In the morning we dressed for the wedding. It was held at a hotel with a roof top buffet restaurant, and two big rooms. The groom sat on mats on a raised platform with the brides parents and 2 pooja men under bright spotlights. The priests were reciting the Vedas to him for hours which explained what is expected of him as a husband. Barbara and I tiptoed in and took a side seat—there were not many people there yet. The grooms uncle came in and greeted us, “Oh—come and have breakfast!” he boomed. And we did. Traditional south Indian breakfast of a porridge, chapattis, fruit and curd (yogurt), and coffee. We spent some time talking to the grooms sister and aunt and then returned to the same scene of the wedding. People came in and out, called out to each other talked and laughed. The parents on the stage called out to friends who came. It was a very relaxed and informal occasion except for the groom who was sweating and looking very uncomfortable. This went on for several hours. I had a really good talk with the grooms sister and her husband. They live in Philidelphia and are both pharmacist. The bride and groom are both student getting their PHD at MIT where they met. His father is one of the scientists who worked on India’s space shuttle to the moon. The whole team was there! I remember when we began our space program and the enthusiasm and pride it carried. I think many educational and development schemes came out of this for the USA. The enthusiasm in Indians is great. Very educated and gracious people. After about 4 hours the bride came in, and everyone perked up. The pictures speak for what words cannot say. They sat side by side listening to the priests with parents by their side. AT one point a fire was lit and they walked around the flame—smoke billowing up and filling the room as spices and things were added to it.
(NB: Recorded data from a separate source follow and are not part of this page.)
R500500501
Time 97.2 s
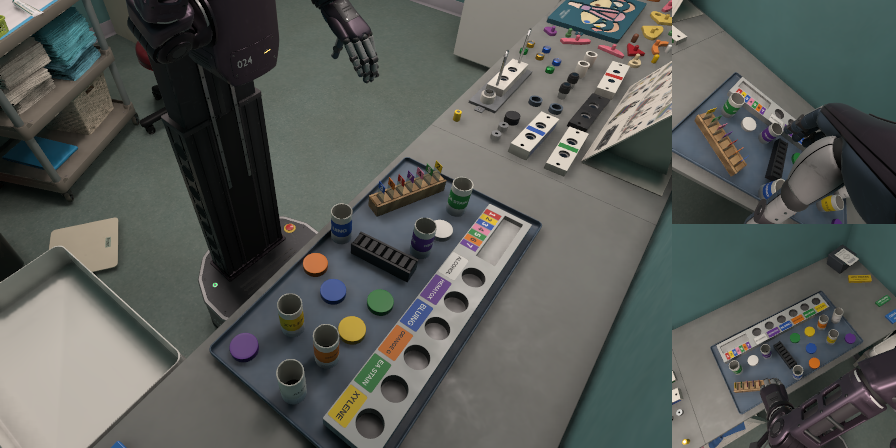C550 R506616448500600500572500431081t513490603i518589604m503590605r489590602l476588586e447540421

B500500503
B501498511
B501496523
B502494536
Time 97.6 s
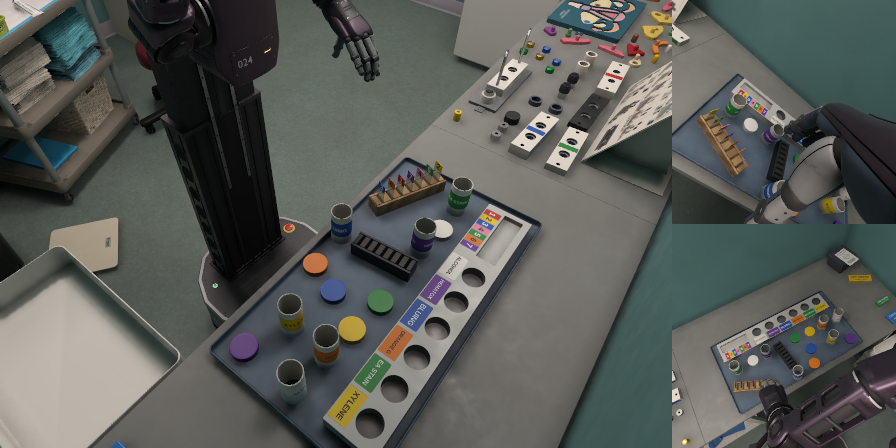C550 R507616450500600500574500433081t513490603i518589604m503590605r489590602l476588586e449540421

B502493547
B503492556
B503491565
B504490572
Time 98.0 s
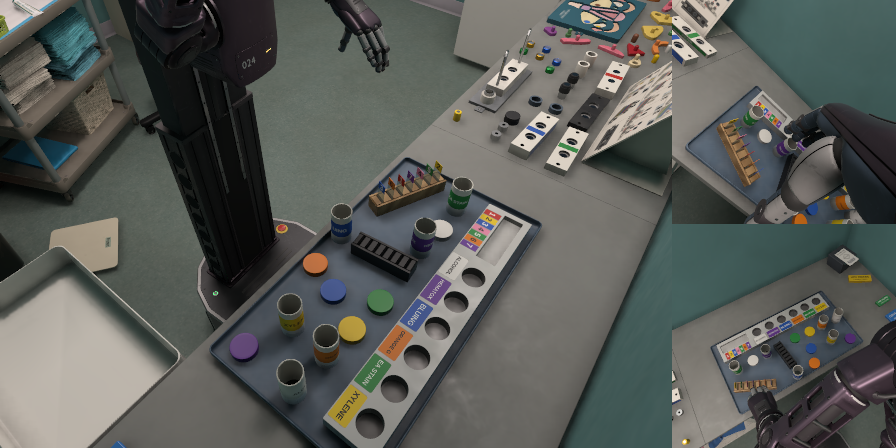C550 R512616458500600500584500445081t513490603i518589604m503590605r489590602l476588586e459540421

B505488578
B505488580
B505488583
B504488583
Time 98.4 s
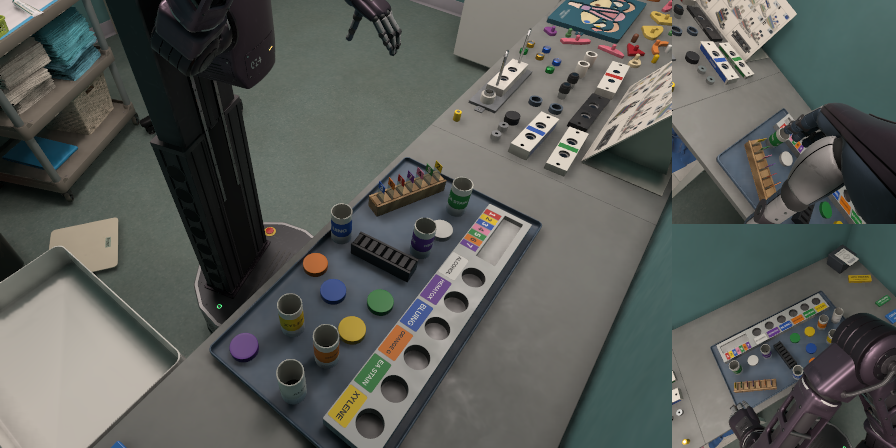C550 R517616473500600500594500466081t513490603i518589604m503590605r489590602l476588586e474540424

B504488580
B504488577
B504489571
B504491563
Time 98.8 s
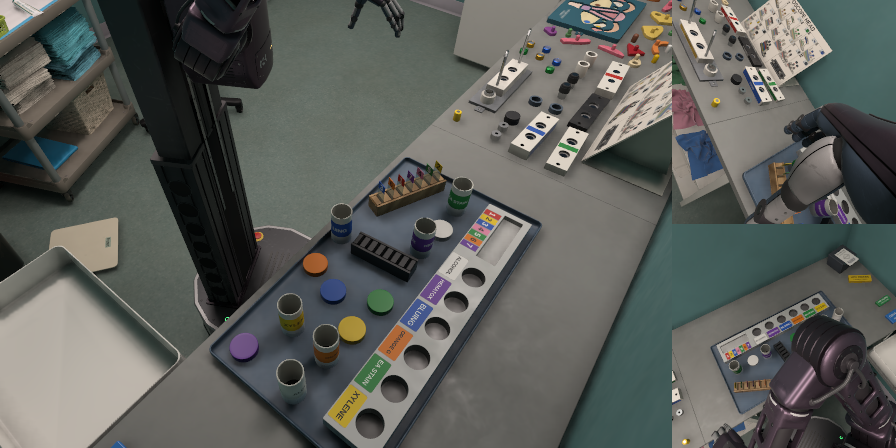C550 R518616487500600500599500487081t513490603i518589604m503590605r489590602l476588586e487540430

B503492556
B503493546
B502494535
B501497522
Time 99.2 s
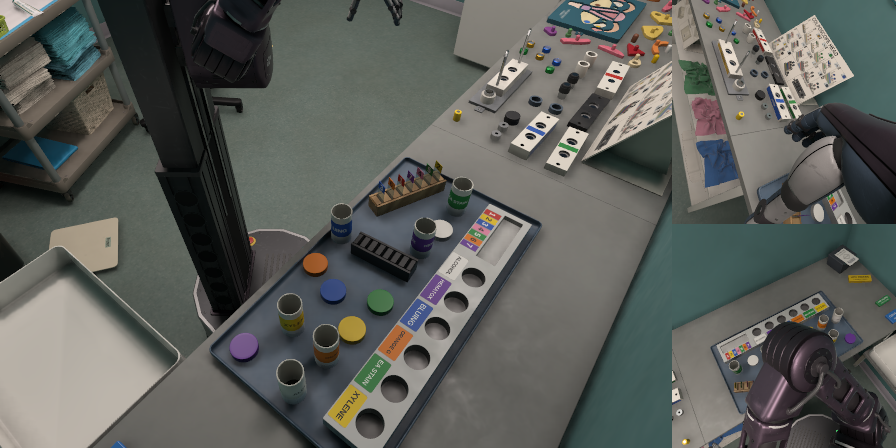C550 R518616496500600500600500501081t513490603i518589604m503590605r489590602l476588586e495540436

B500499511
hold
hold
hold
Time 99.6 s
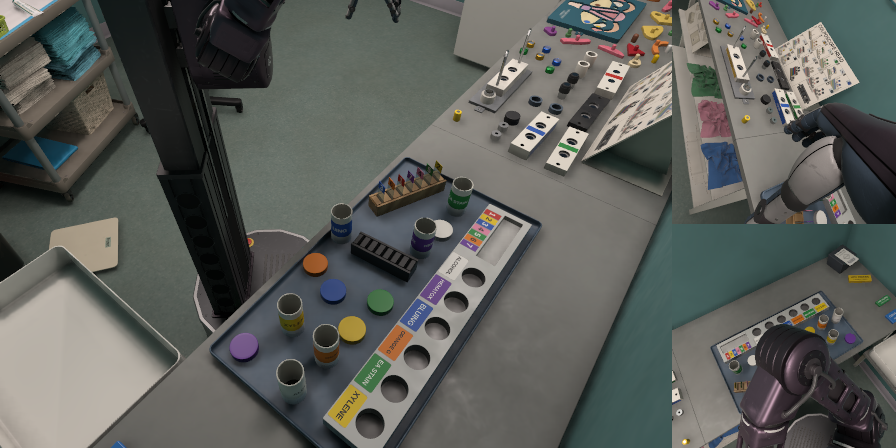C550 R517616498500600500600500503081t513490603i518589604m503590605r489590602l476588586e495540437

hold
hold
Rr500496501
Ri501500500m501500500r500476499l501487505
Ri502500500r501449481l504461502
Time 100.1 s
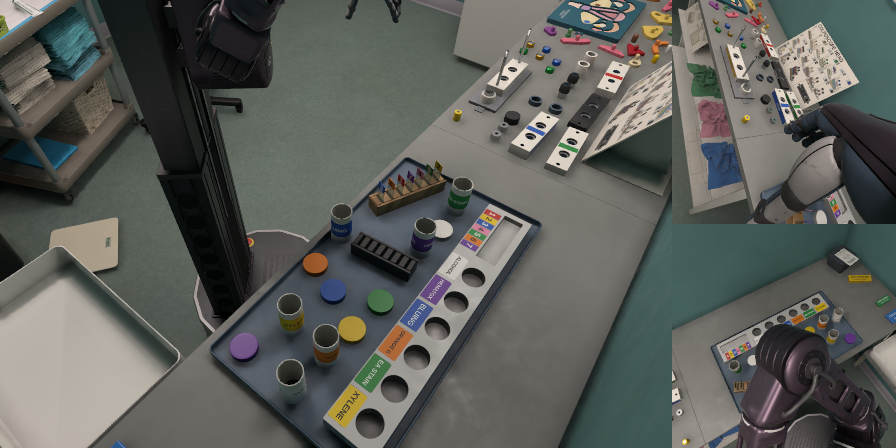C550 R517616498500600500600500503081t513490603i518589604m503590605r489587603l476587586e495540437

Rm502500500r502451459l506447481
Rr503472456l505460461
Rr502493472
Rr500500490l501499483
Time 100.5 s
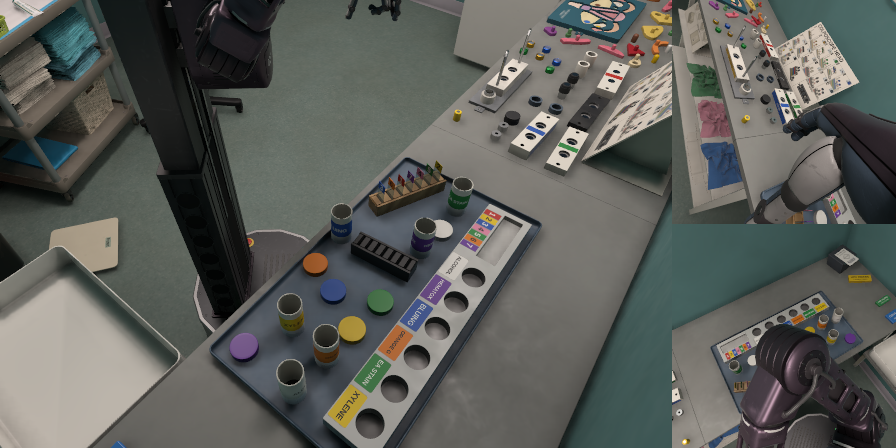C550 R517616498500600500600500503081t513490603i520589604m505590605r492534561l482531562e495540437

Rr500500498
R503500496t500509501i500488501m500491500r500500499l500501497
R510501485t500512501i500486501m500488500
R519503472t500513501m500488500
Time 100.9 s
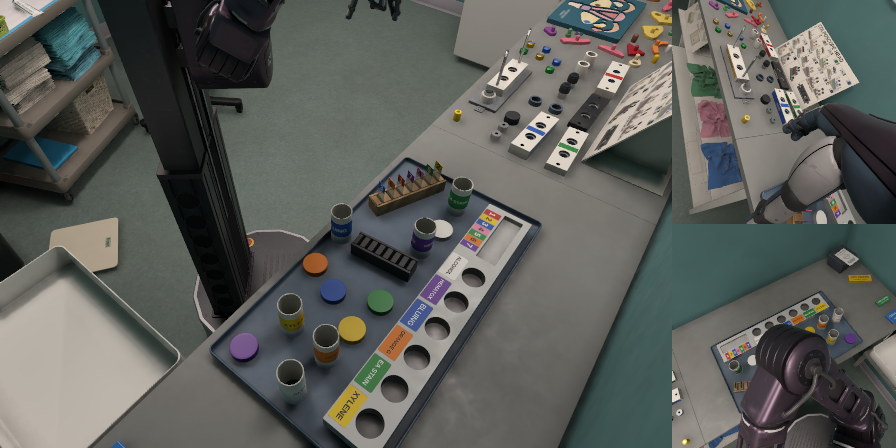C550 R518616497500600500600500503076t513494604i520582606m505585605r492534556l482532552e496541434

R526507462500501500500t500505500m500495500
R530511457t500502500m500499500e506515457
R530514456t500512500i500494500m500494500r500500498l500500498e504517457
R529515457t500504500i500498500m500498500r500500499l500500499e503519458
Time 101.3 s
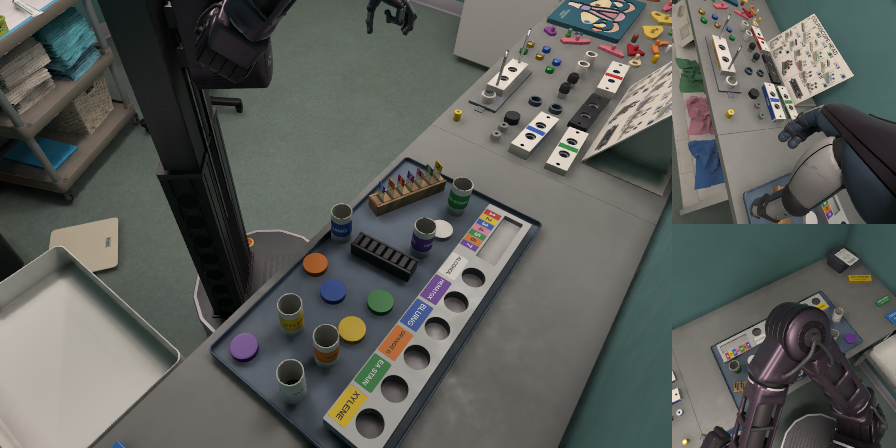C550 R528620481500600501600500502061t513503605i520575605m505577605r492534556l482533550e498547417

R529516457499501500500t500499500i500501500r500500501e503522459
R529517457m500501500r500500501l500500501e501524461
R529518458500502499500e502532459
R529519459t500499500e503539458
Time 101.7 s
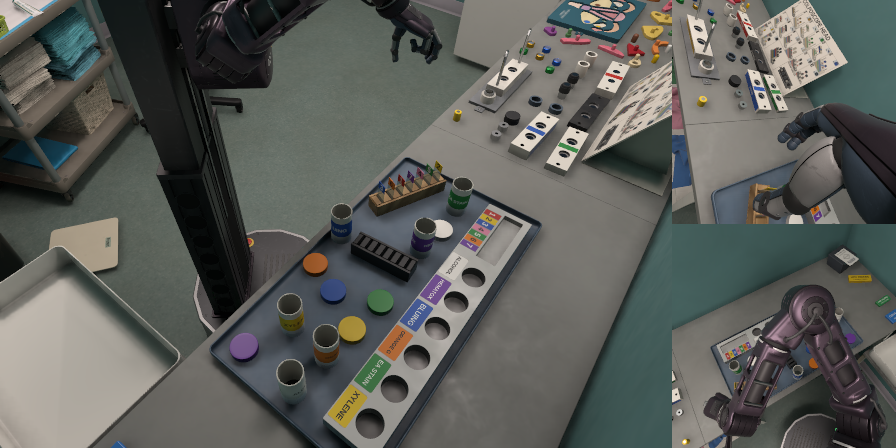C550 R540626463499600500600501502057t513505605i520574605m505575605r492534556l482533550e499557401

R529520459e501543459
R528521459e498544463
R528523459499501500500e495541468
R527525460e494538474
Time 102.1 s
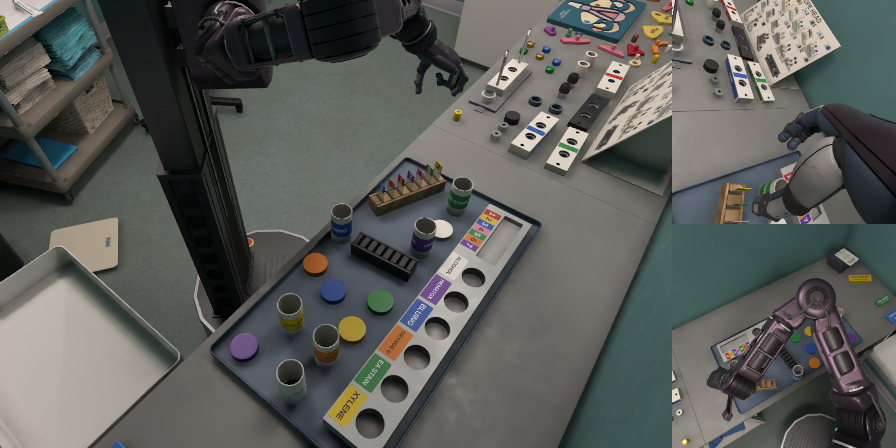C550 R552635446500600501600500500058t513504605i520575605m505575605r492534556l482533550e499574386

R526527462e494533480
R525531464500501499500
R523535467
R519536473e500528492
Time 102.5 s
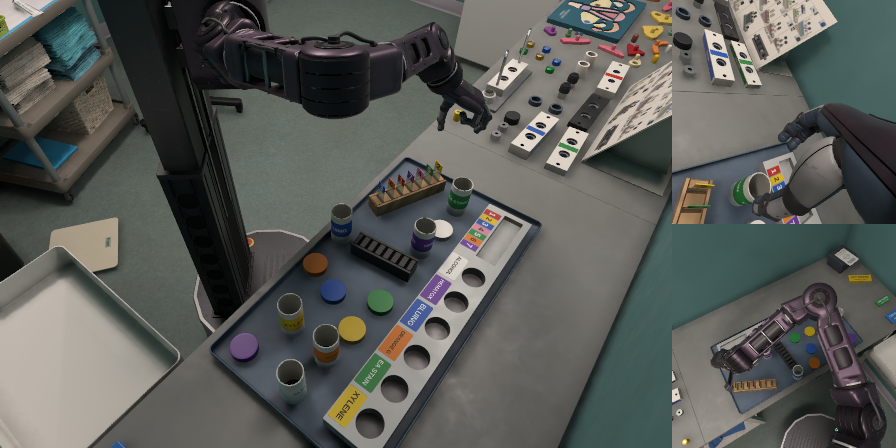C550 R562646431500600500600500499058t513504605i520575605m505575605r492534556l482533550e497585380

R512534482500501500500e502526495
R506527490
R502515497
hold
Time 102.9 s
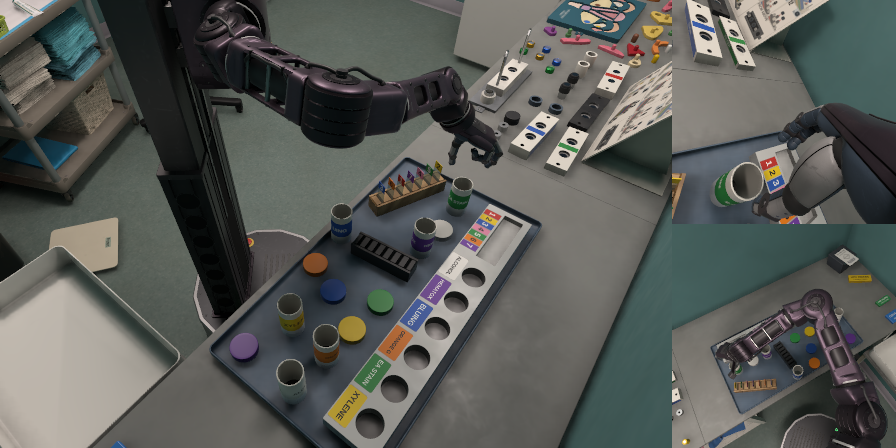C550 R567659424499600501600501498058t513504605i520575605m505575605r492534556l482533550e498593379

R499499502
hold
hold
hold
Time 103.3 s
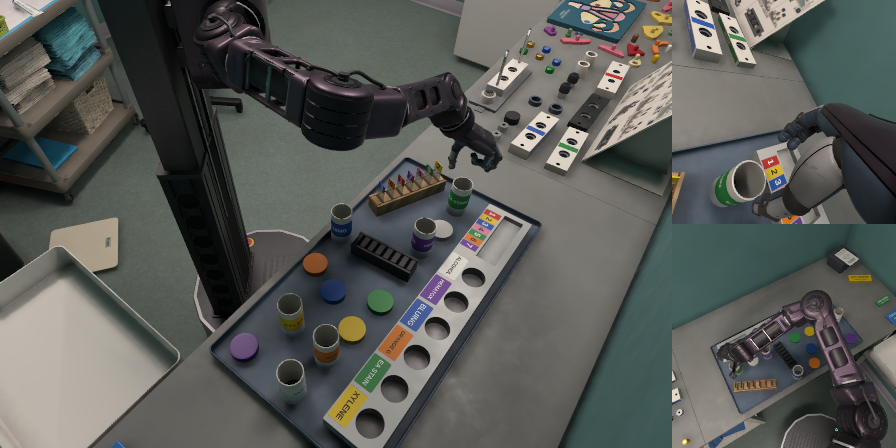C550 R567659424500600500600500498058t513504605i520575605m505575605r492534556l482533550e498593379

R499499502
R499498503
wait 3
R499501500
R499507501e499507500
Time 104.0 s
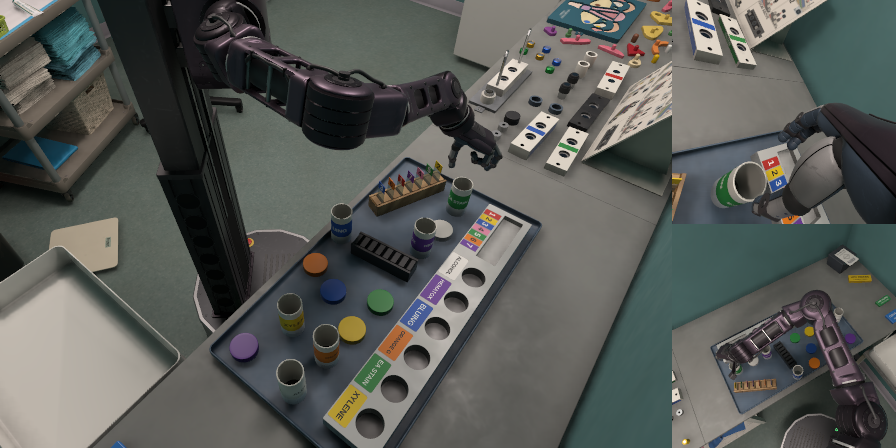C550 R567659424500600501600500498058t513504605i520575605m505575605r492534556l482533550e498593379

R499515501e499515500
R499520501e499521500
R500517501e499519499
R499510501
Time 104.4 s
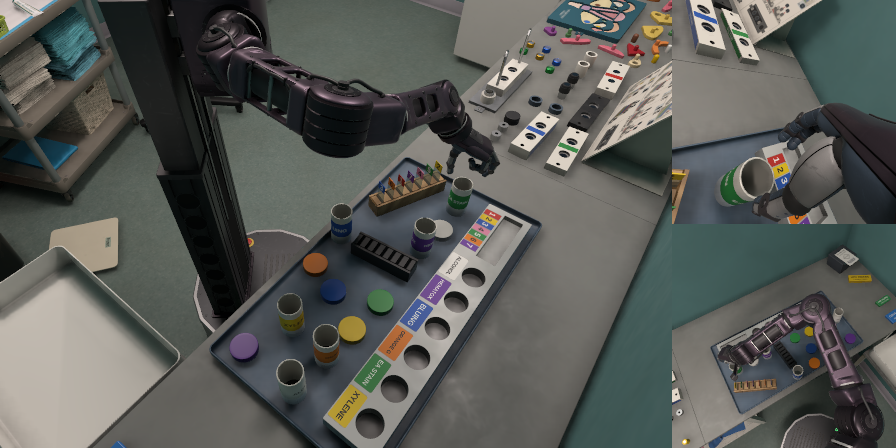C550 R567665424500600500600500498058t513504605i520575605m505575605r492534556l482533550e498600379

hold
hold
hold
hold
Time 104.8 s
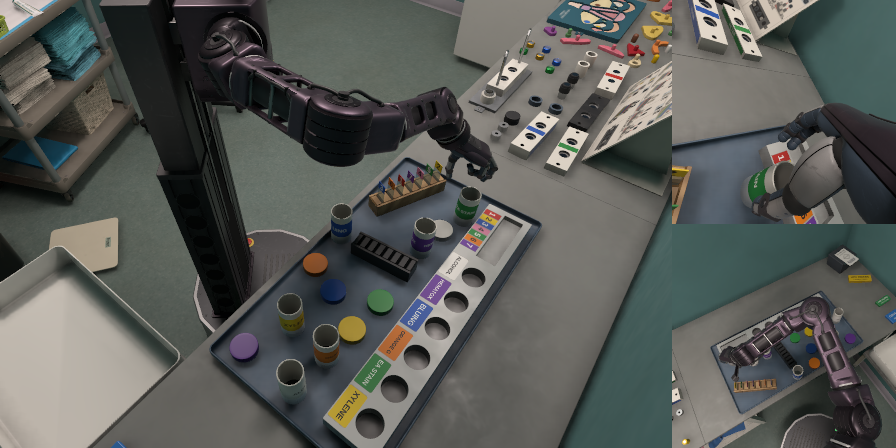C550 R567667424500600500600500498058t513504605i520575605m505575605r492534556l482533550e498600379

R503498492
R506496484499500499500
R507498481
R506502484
Her sari was tied to his scarf and they walked around some more. He placed silver rings on her toes. They were married. We seemed to meet everyone and in returning to the wedding from the night before it felt as though we were seeing old friends. My friends in India.

The trip back to Chennai was another overnight train ride. Our cabin (Without walls) was right by the open door. The seemed nice—cool air rushing in. However, it also meant that people hopped on and off during the night. One such unknown person took Barbara’s Teva sandels with them. We arrived to school with an hour to spare and many memories to savor.